Cytotoxic and apoptotic effects of novel phytochemical extracts on oral squamous cell carcinoma cells
Sweta Singh, Nishita Anthwal, Ankur Joshi, Rajni Saini, Vipin Arora, Abhishek Moharana

TL;DR
This study explores how new plant-based chemicals can reduce survival and increase cell death in oral cancer cells.
Contribution
The study introduces novel phytochemical extracts that significantly induce apoptosis in oral squamous cell carcinoma cells.
Findings
Cell survival decreased from 85% to 40% with phytochemical treatment.
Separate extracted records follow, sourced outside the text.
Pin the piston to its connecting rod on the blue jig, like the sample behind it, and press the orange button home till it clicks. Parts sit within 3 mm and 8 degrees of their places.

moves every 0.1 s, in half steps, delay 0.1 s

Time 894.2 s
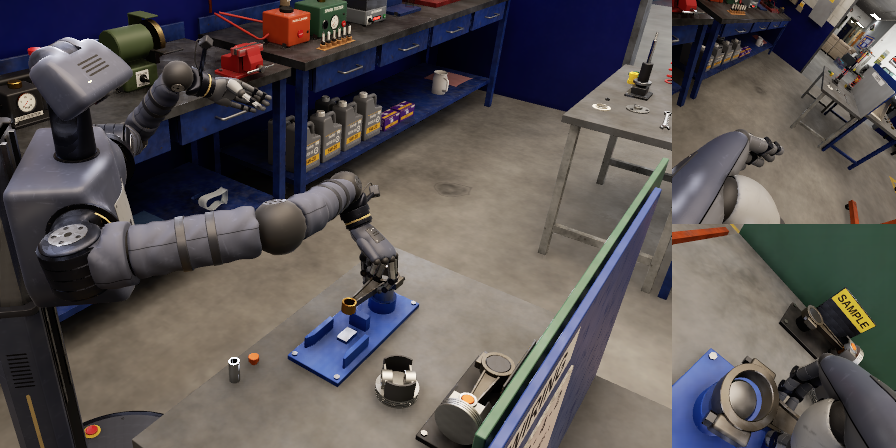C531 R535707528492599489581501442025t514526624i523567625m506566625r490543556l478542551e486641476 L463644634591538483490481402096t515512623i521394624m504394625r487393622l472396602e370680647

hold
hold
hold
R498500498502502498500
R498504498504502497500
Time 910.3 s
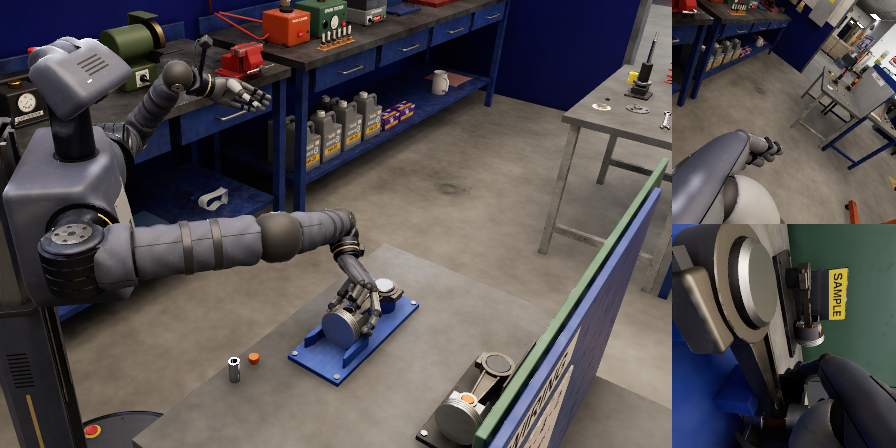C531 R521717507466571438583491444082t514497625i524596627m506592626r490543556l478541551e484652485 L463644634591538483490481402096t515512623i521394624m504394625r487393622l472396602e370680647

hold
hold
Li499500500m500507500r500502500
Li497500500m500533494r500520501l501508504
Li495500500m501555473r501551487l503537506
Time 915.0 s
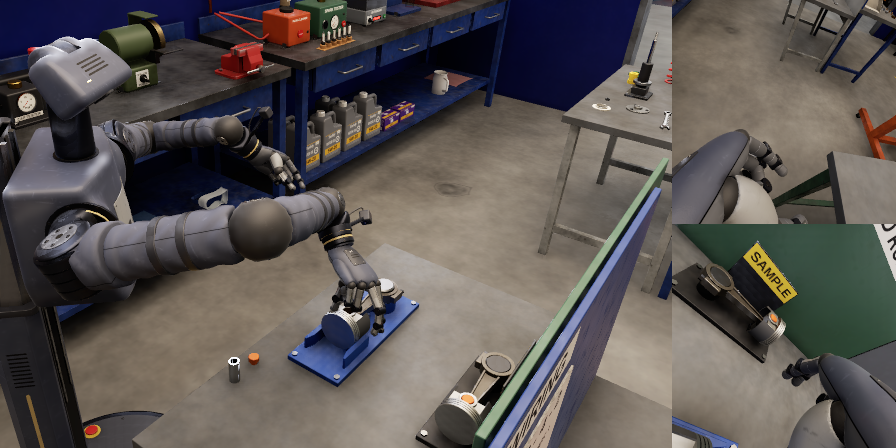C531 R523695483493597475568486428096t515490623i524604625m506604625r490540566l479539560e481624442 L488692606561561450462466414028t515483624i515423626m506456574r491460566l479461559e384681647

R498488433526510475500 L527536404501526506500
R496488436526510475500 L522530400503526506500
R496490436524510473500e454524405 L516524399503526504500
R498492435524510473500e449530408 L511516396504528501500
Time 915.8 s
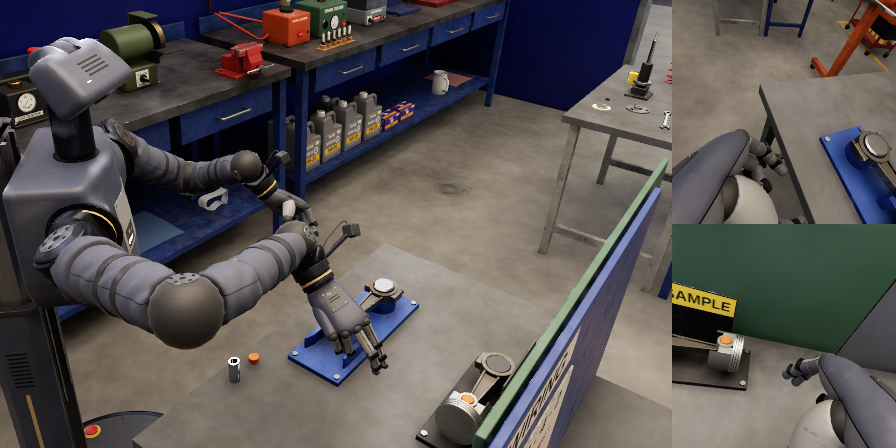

Apoptotic death increased from 15% to 60% in treated cells.
Caspase-3 activation confirmed apoptotic changes in cells.
Abstract
The oral squamous cell carcinoma has inadequate treatment methods. Therefore, it is of interest to investigate the effect of new phytochemical extracts on both cell death and programmed cell death of OSCC cells. The phytochemical extracts tested at different concentrations produced a decrease in cell survival which dropped from 85% to 40% (p < 0.05) and led to increased apoptotic death from 15% to 60%. Caspase-3 activation tests showed both apoptotic changes and morphological developments at the cellular level for further consideration through in vivo analysis.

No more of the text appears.